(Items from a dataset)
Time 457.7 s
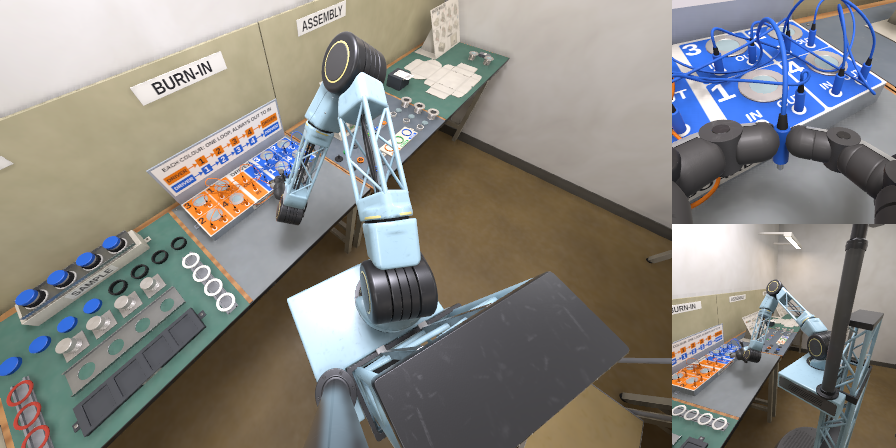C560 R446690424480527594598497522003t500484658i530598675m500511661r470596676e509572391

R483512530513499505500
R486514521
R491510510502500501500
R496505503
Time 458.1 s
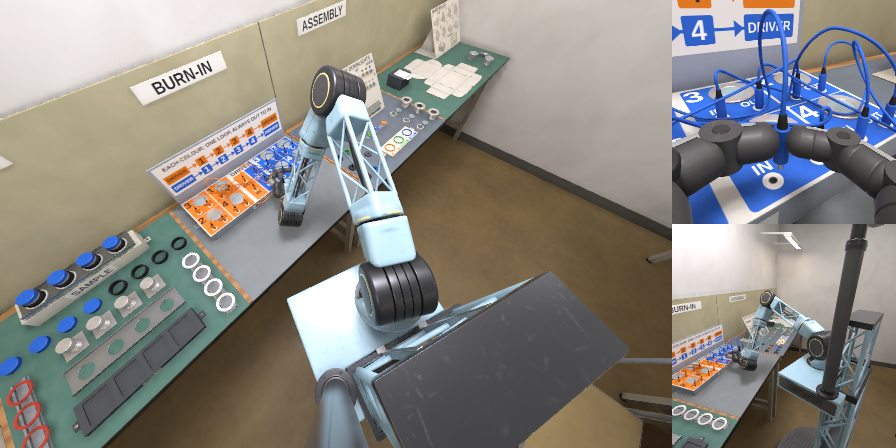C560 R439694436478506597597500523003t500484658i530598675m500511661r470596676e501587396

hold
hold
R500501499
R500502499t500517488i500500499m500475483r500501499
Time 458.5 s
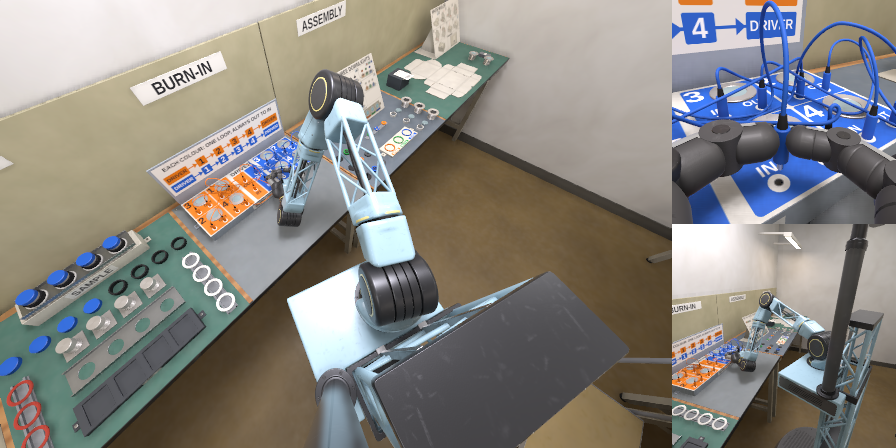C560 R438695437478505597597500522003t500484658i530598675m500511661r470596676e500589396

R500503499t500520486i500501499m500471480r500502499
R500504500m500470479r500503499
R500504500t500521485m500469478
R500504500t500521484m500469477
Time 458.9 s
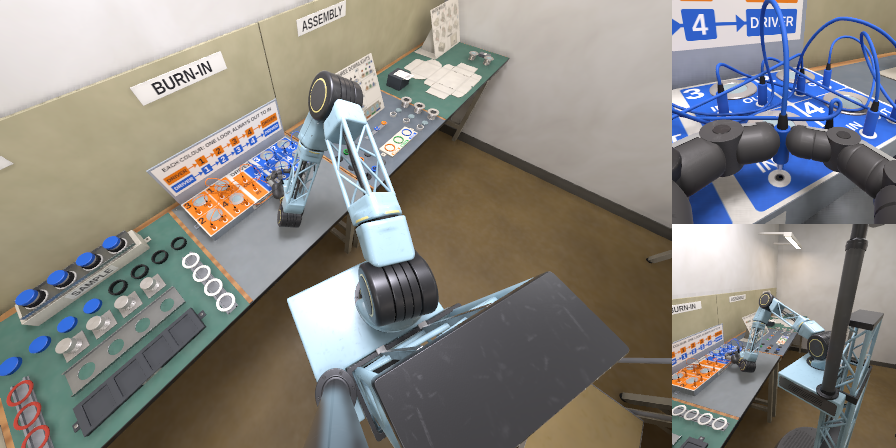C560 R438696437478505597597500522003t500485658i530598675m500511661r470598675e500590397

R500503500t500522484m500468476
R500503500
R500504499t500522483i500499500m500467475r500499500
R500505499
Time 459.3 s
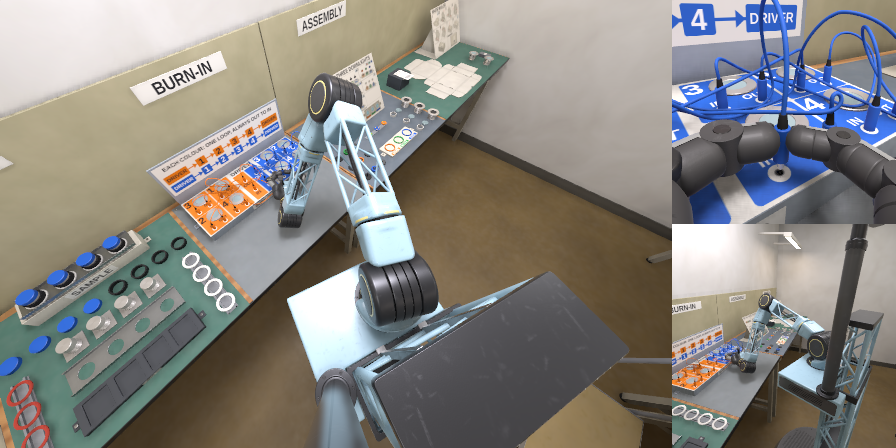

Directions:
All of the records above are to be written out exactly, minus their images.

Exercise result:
Time 457.7 s
C560 R446690424480527594598497522003t500484658i530598675m500511661r470596676e509572391

R483512530513499505500
R486514521
R491510510502500501500
R496505503
Time 458.1 s
C560 R439694436478506597597500523003t500484658i530598675m500511661r470596676e501587396

hold
hold
R500501499
R500502499t500517488i500500499m500475483r500501499
Time 458.5 s
C560 R438695437478505597597500522003t500484658i530598675m500511661r470596676e500589396

R500503499t500520486i500501499m500471480r500502499
R500504500m500470479r500503499
R500504500t500521485m500469478
R500504500t500521484m500469477
Time 458.9 s
C560 R438696437478505597597500522003t500485658i530598675m500511661r470598675e500590397

R500503500t500522484m500468476
R500503500
R500504499t500522483i500499500m500467475r500499500
R500505499
Time 459.3 s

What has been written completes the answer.